PURPOSE:To simplify a shift device, by running the shift device at a predetermined high speed to a position having a predetermined distance before a desired stopping position, and thereafter by controlling a running pattern composed of a deceleration by a predetermined decelerating degree and a travel at a predetermined low speed, in dependence upon time. CONSTITUTION:A shift device is made to run at a predetermined high speed on a running path on which stopping positions 1-9 are arranged at predetermined intervals, and is decelerated by a predetermined decelerating degree from a specified position, and the number of the positions Nd until a predetermined low speed is attained, is counted and stored in memory. The shift device running at the predetermined low speed is stopped at a first arriving position to measure and store a required time therefor, and a delayed time for reducing the required time to a necessary minimum predetermined time is computed from the ratio between the predetermined high and low speeds. During actual working, the shift device is made to run at a high speed until the delayed time elapses after it has passed a stopping position just before Nd+1 from a desired stopping position, and after the predetermined delayed time elapses, deceleration and running at low speed are carried out to make the shift device stop at the desired stopping position.

Description

Detailed Description of the Invention (Industrial Field of Application) The present invention is applicable to mobile cranes in which stopping positions are set at fixed intervals during the traveling route, such as traveling cranes for loading and unloading used in automated warehouses. The present invention relates to a traveling control method for stopping a device at a desired stopping position.

(Prior art and its problems) In general, the running pattern of this type of moving device is to run at high speed until a certain distance before the target stopping position, and then decelerate to a certain low speed at a certain deceleration point when it reaches the deceleration point. This is a pattern in which the vehicle travels at a constant low speed to the target stop position and then stops, but the problem in control is how to set the deceleration point.

That is, in the driving pattern, the preset high speed, low speed, and deceleration are determined to be optimal values in consideration of safety and efficiency, so they cannot be changed during actual driving control. Can not. Further, the running time at the constant low speed must be the minimum time necessary to obtain a stable running state so as not to adversely affect subsequent stop control.

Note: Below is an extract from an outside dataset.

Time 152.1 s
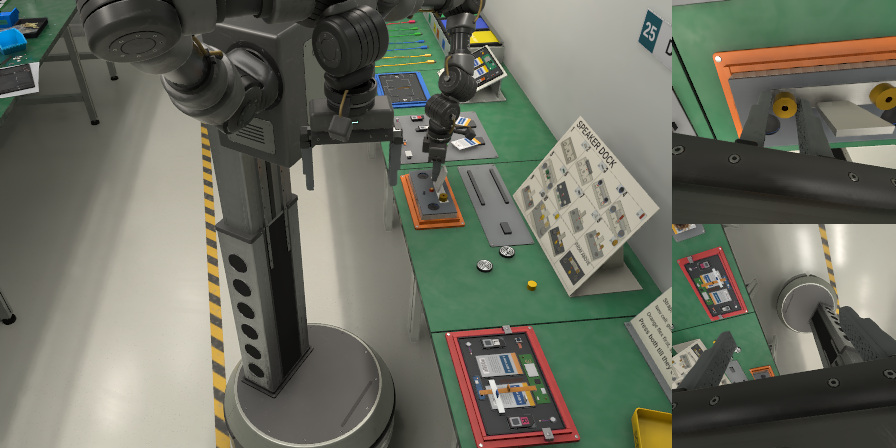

Therefore, in the conventional general method of setting a stop position a certain number of points before the target stop position as the deceleration point, the distance traveled at a constant low speed after deceleration is compared with the minimum required distance due to the relationship between the stop position pitches. This may result in a very long process, making it impossible to improve work efficiency. In order to solve these problems, the pulses of the pulse encoder that are linked to the movement of the moving device are counted, the current address of the moving device is determined, and this is compared with the destination address corresponding to the target stop position to determine the difference between the two. One type of pulse encoder, which uses the deceleration point when the deceleration point reaches a certain level, has also been put into practical use, but it has the disadvantage of being expensive because it requires a pulse encoder and associated mechanical and electrical parts. .

(Means for Solving the Problems) The present invention proposes a traveling control method that can solve the conventional problems as described above, and its feature is that the stop positions are set at regular intervals. The moving device is caused to travel at a constant high speed on a specified travel route, decelerated at a constant deceleration from a specific stop position, and counting and storing the number of stop positions Nd that occur in i1m until reaching a constant low speed, The moving device traveling at a constant low speed is controlled to stop at the first stop position it reaches, the time required while traveling at the constant low speed is measured and stored, and the required time is kept to a minimum necessary. Calculating the delay time to shorten the time to a constant time from the speed ratio of the constant high speed and the constant low speed,
During actual operation of the moving device, the N
After passing the stop position d+1 before, the vehicle is run at a constant high speed until the delay time elapses, and after the delay time VA has elapsed, the vehicle is decelerated by a constant deceleration and travels at a constant low speed, and then comes to a desired stop. The point is to stop at a certain position.

(Embodiment) An embodiment of the present invention will be described below based on the attached illustrative drawings. In FIG. The vehicle travels while being guided by upper and lower guide rails 3.4 arranged at the top and bottom. This crane 1 is equipped with an elevating carriage 6 equipped with a load transfer fork 5, and a load handling receiver installed adjacent to the home position at one end of the crane travel path is used to store each load on a platform 7 and a shelf 2. It is possible to carry out loading and unloading work between the compartment 2a and the compartment 2a. Reference numeral 8 denotes a travel drive device for the crane 1, which is composed of a drive wheel 9, a motor 10 for driving the drive wheel, a braking means, and the like. Reference numeral 11 denotes an elevating and lowering drive device for the elevating carriage 6, and 12 represents an egress/retreat drive device for the fork 5.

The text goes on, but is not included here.